When Redis has a problem and needs to be switched, it can be directly modified in the configuration center, and the configuration center will push the new configuration to the client, so as to avoid the trouble that the salesman needs to modify the configuration file when Redis is switched.

In addition, the command operation of Redis is split into two parts:

You can use security commands directly.

Unsafe commands can be opened only after being analyzed and approved, which is controlled by the configuration center.

This solves the specification problem when developers use Redis, and makes Redis a cache role, which should be treated unless there is a special need.

Finally, the Redis deployment mode has been changed from Keepalived to master-slave + sentinel mode.

In addition, we have realized sharding of Redis by ourselves. If businesses need to apply for large-capacity Redis database, they will divide Redis into multiple pieces and balance the size of each piece through Hash algorithm. Such sharding is also insensitive to the application layer.

Of course, reloading the client is not good, and what we want to do is cache, not just Redis, so we will make a Redis Proxy to provide a unified entry point.

The Proxy can be deployed in multiple ways. No matter which Proxy the client connects to, the client can obtain complete cluster data. In this way, the problem of selecting different deployment modes based on scenarios is basically solved.

Such a Proxy also solves the problems of a variety of development languages, for example, the operation and maintenance system is developed using Python, also need to use Redis, can be directly connected to Proxy, and then access to the unified Redis system.

Do client or do Proxy, not just for Proxy request but in order to unify the use of Redis cache, do not let chaos appear.

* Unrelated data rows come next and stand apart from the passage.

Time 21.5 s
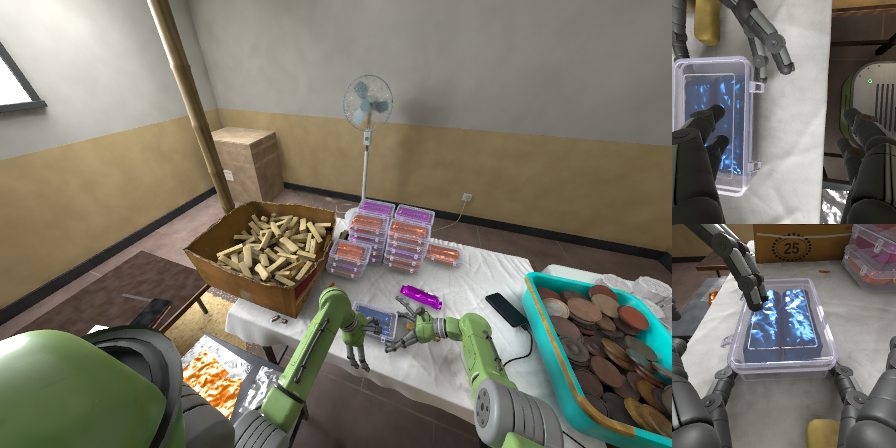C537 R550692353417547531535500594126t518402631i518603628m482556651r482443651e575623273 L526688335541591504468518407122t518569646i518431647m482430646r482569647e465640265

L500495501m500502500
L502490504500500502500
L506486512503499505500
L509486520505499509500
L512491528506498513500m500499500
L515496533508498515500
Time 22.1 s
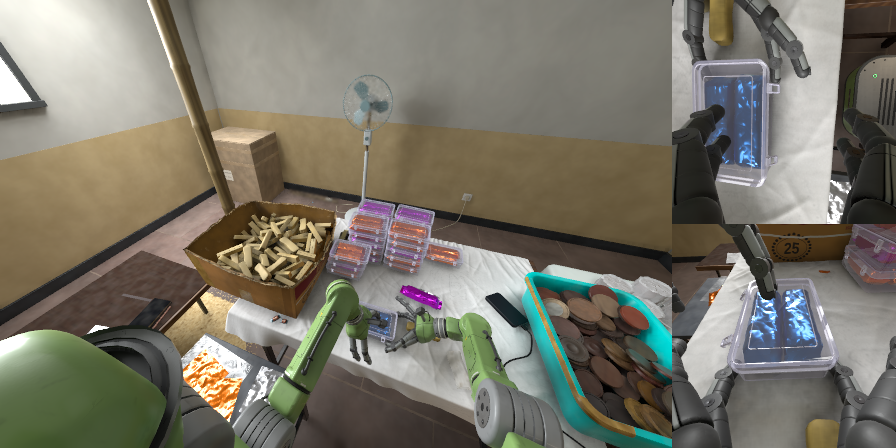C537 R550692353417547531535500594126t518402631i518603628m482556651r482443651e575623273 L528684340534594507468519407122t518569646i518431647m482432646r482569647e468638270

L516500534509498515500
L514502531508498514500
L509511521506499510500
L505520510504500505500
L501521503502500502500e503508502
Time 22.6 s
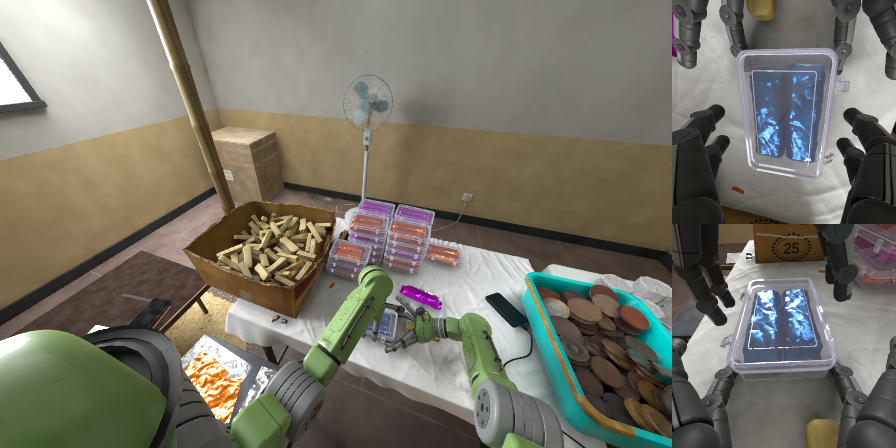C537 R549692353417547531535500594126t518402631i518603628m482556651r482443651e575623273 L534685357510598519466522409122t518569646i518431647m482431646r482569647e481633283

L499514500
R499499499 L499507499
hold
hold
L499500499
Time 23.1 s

The stable operation and maintenance of cache in a manageable and controllable scenario allows developers to continue using Redis safely and unscrupulously, but this “mess” is virtualized mess, because its underlying layer can be managed.

System Architecture Diagram

Of course, all the above transformation needs to be carried out without affecting the business. There are some challenges to implementing this, especially sharding.

Splitting a Redis into multiple Redis also allows the client to correctly find the Key it needs, which requires a lot of care because the data in memory can be completely lost.

During this time, we developed a variety of synchronization tools, almost the entire implementation of Redis master slave protocol, and finally Redis smooth transition to the new mode.

PS: You may have such a question, why not Redis cluster mode? 2.X and 3.X versions are in the majority, 2.X is also greatly reduced, the addition of proxy is not for simple sharding, but for more other functions, such as single Key hot issues, etc. Generally speaking, what we do is a private cache cloud, not only a cache management container.